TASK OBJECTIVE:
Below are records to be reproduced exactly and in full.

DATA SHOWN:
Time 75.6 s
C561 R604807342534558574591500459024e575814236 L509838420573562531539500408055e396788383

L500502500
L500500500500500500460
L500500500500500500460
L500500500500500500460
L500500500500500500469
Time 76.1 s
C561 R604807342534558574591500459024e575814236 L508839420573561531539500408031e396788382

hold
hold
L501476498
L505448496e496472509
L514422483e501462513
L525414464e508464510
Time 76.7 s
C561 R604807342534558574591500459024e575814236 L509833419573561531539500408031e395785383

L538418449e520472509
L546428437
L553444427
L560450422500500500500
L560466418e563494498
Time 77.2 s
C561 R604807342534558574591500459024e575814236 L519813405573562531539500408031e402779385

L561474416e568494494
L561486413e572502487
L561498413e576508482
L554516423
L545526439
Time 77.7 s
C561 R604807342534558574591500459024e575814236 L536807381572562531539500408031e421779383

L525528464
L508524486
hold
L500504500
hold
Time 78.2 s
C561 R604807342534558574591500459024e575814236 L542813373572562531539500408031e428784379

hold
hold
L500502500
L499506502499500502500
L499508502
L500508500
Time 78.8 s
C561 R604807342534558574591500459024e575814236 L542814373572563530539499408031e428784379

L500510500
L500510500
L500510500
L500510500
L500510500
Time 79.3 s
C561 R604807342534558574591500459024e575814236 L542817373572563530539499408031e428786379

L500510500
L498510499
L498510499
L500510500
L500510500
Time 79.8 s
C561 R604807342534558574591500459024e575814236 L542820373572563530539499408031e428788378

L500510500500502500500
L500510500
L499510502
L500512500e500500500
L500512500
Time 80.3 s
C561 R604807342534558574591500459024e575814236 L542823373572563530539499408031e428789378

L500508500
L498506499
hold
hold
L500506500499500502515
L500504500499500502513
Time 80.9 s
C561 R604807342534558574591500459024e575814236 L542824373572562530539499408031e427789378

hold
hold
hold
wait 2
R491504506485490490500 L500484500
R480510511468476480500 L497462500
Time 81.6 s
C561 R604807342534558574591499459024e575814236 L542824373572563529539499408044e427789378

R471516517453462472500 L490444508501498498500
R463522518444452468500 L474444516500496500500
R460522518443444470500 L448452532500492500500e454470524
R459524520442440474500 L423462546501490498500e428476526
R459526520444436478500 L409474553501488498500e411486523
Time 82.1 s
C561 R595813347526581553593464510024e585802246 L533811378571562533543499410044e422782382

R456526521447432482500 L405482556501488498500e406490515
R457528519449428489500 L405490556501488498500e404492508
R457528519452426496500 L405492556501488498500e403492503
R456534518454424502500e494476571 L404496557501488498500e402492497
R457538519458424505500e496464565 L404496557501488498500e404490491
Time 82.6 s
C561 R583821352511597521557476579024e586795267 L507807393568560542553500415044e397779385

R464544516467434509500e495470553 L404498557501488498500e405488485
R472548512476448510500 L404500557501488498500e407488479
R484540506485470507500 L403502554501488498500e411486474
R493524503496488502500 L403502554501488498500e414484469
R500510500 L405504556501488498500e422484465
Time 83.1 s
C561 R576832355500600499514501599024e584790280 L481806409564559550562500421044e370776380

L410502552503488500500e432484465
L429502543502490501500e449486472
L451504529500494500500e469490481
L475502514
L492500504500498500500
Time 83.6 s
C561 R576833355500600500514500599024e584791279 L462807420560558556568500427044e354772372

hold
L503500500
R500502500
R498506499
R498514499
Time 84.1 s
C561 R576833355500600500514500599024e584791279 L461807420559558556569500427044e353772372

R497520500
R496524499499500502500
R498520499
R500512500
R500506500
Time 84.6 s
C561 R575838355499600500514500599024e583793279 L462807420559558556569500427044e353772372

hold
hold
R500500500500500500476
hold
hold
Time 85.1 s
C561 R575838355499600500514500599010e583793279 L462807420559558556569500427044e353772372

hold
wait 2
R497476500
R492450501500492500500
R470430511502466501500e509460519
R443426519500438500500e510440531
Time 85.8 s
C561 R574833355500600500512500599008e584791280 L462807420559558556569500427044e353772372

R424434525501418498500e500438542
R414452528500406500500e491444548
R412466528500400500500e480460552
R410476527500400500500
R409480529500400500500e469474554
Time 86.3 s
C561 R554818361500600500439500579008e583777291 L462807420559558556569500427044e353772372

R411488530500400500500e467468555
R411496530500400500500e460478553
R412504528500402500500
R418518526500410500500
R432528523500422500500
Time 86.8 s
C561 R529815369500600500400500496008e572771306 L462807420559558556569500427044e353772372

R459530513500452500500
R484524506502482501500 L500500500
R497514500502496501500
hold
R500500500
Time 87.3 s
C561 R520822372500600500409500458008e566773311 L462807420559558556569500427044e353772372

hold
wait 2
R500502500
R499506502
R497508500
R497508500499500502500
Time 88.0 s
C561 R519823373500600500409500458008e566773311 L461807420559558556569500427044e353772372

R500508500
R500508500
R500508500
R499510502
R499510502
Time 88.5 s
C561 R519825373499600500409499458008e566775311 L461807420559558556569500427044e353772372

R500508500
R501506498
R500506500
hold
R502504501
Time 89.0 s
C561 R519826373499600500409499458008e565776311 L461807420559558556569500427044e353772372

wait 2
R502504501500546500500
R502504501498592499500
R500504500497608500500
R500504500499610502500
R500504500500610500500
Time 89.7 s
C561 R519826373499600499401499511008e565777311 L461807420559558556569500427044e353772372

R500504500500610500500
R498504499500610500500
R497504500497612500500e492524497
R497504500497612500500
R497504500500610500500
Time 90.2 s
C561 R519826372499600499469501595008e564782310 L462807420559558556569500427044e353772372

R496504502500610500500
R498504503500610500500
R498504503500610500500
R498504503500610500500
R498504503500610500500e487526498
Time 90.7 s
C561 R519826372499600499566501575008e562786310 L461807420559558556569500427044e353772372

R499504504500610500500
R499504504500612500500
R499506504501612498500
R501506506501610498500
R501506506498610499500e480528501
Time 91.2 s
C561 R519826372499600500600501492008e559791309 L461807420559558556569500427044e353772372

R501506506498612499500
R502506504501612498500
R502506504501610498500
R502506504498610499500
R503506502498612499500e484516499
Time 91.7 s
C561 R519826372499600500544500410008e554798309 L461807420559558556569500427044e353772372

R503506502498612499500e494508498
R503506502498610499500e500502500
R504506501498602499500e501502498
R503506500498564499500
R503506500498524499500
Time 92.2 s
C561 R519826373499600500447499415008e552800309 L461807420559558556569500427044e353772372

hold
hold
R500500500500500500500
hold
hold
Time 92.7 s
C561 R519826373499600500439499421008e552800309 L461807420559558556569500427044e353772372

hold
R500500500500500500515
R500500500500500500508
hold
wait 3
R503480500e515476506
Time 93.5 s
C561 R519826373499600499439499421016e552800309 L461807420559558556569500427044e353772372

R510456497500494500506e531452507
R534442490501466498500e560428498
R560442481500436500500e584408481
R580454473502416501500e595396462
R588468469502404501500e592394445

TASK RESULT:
Time 75.6 s
C561 R604807342534558574591500459024e575814236 L509838420573562531539500408055e396788383

L500502500
L500500500500500500460
L500500500500500500460
L500500500500500500460
L500500500500500500469
Time 76.1 s
C561 R604807342534558574591500459024e575814236 L508839420573561531539500408031e396788382

hold
hold
L501476498
L505448496e496472509
L514422483e501462513
L525414464e508464510
Time 76.7 s
C561 R604807342534558574591500459024e575814236 L509833419573561531539500408031e395785383

L538418449e520472509
L546428437
L553444427
L560450422500500500500
L560466418e563494498
Time 77.2 s
C561 R604807342534558574591500459024e575814236 L519813405573562531539500408031e402779385

L561474416e568494494
L561486413e572502487
L561498413e576508482
L554516423
L545526439
Time 77.7 s
C561 R604807342534558574591500459024e575814236 L536807381572562531539500408031e421779383

L525528464
L508524486
hold
L500504500
hold
Time 78.2 s
C561 R604807342534558574591500459024e575814236 L542813373572562531539500408031e428784379

hold
hold
L500502500
L499506502499500502500
L499508502
L500508500
Time 78.8 s
C561 R604807342534558574591500459024e575814236 L542814373572563530539499408031e428784379

L500510500
L500510500
L500510500
L500510500
L500510500
Time 79.3 s
C561 R604807342534558574591500459024e575814236 L542817373572563530539499408031e428786379

L500510500
L498510499
L498510499
L500510500
L500510500
Time 79.8 s
C561 R604807342534558574591500459024e575814236 L542820373572563530539499408031e428788378

L500510500500502500500
L500510500
L499510502
L500512500e500500500
L500512500
Time 80.3 s
C561 R604807342534558574591500459024e575814236 L542823373572563530539499408031e428789378

L500508500
L498506499
hold
hold
L500506500499500502515
L500504500499500502513
Time 80.9 s
C561 R604807342534558574591500459024e575814236 L542824373572562530539499408031e427789378

hold
hold
hold
wait 2
R491504506485490490500 L500484500
R480510511468476480500 L497462500
Time 81.6 s
C561 R604807342534558574591499459024e575814236 L542824373572563529539499408044e427789378

R471516517453462472500 L490444508501498498500
R463522518444452468500 L474444516500496500500
R460522518443444470500 L448452532500492500500e454470524
R459524520442440474500 L423462546501490498500e428476526
R459526520444436478500 L409474553501488498500e411486523
Time 82.1 s
C561 R595813347526581553593464510024e585802246 L533811378571562533543499410044e422782382

R456526521447432482500 L405482556501488498500e406490515
R457528519449428489500 L405490556501488498500e404492508
R457528519452426496500 L405492556501488498500e403492503
R456534518454424502500e494476571 L404496557501488498500e402492497
R457538519458424505500e496464565 L404496557501488498500e404490491
Time 82.6 s
C561 R583821352511597521557476579024e586795267 L507807393568560542553500415044e397779385

R464544516467434509500e495470553 L404498557501488498500e405488485
R472548512476448510500 L404500557501488498500e407488479
R484540506485470507500 L403502554501488498500e411486474
R493524503496488502500 L403502554501488498500e414484469
R500510500 L405504556501488498500e422484465
Time 83.1 s
C561 R576832355500600499514501599024e584790280 L481806409564559550562500421044e370776380

L410502552503488500500e432484465
L429502543502490501500e449486472
L451504529500494500500e469490481
L475502514
L492500504500498500500
Time 83.6 s
C561 R576833355500600500514500599024e584791279 L462807420560558556568500427044e354772372

hold
L503500500
R500502500
R498506499
R498514499
Time 84.1 s
C561 R576833355500600500514500599024e584791279 L461807420559558556569500427044e353772372

R497520500
R496524499499500502500
R498520499
R500512500
R500506500
Time 84.6 s
C561 R575838355499600500514500599024e583793279 L462807420559558556569500427044e353772372

hold
hold
R500500500500500500476
hold
hold
Time 85.1 s
C561 R575838355499600500514500599010e583793279 L462807420559558556569500427044e353772372

hold
wait 2
R497476500
R492450501500492500500
R470430511502466501500e509460519
R443426519500438500500e510440531
Time 85.8 s
C561 R574833355500600500512500599008e584791280 L462807420559558556569500427044e353772372

R424434525501418498500e500438542
R414452528500406500500e491444548
R412466528500400500500e480460552
R410476527500400500500
R409480529500400500500e469474554
Time 86.3 s
C561 R554818361500600500439500579008e583777291 L462807420559558556569500427044e353772372

R411488530500400500500e467468555
R411496530500400500500e460478553
R412504528500402500500
R418518526500410500500
R432528523500422500500
Time 86.8 s
C561 R529815369500600500400500496008e572771306 L462807420559558556569500427044e353772372

R459530513500452500500
R484524506502482501500 L500500500
R497514500502496501500
hold
R500500500
Time 87.3 s
C561 R520822372500600500409500458008e566773311 L462807420559558556569500427044e353772372

hold
wait 2
R500502500
R499506502
R497508500
R497508500499500502500
Time 88.0 s
C561 R519823373500600500409500458008e566773311 L461807420559558556569500427044e353772372

R500508500
R500508500
R500508500
R499510502
R499510502
Time 88.5 s
C561 R519825373499600500409499458008e566775311 L461807420559558556569500427044e353772372

R500508500
R501506498
R500506500
hold
R502504501
Time 89.0 s
C561 R519826373499600500409499458008e565776311 L461807420559558556569500427044e353772372

wait 2
R502504501500546500500
R502504501498592499500
R500504500497608500500
R500504500499610502500
R500504500500610500500
Time 89.7 s
C561 R519826373499600499401499511008e565777311 L461807420559558556569500427044e353772372

R500504500500610500500
R498504499500610500500
R497504500497612500500e492524497
R497504500497612500500
R497504500500610500500
Time 90.2 s
C561 R519826372499600499469501595008e564782310 L462807420559558556569500427044e353772372

R496504502500610500500
R498504503500610500500
R498504503500610500500
R498504503500610500500
R498504503500610500500e487526498
Time 90.7 s
C561 R519826372499600499566501575008e562786310 L461807420559558556569500427044e353772372

R499504504500610500500
R499504504500612500500
R499506504501612498500
R501506506501610498500
R501506506498610499500e480528501
Time 91.2 s
C561 R519826372499600500600501492008e559791309 L461807420559558556569500427044e353772372

R501506506498612499500
R502506504501612498500
R502506504501610498500
R502506504498610499500
R503506502498612499500e484516499
Time 91.7 s
C561 R519826372499600500544500410008e554798309 L461807420559558556569500427044e353772372

R503506502498612499500e494508498
R503506502498610499500e500502500
R504506501498602499500e501502498
R503506500498564499500
R503506500498524499500
Time 92.2 s
C561 R519826373499600500447499415008e552800309 L461807420559558556569500427044e353772372

hold
hold
R500500500500500500500
hold
hold
Time 92.7 s
C561 R519826373499600500439499421008e552800309 L461807420559558556569500427044e353772372

hold
R500500500500500500515
R500500500500500500508
hold
wait 3
R503480500e515476506
Time 93.5 s
C561 R519826373499600499439499421016e552800309 L461807420559558556569500427044e353772372

R510456497500494500506e531452507
R534442490501466498500e560428498
R560442481500436500500e584408481
R580454473502416501500e595396462
R588468469502404501500e592394445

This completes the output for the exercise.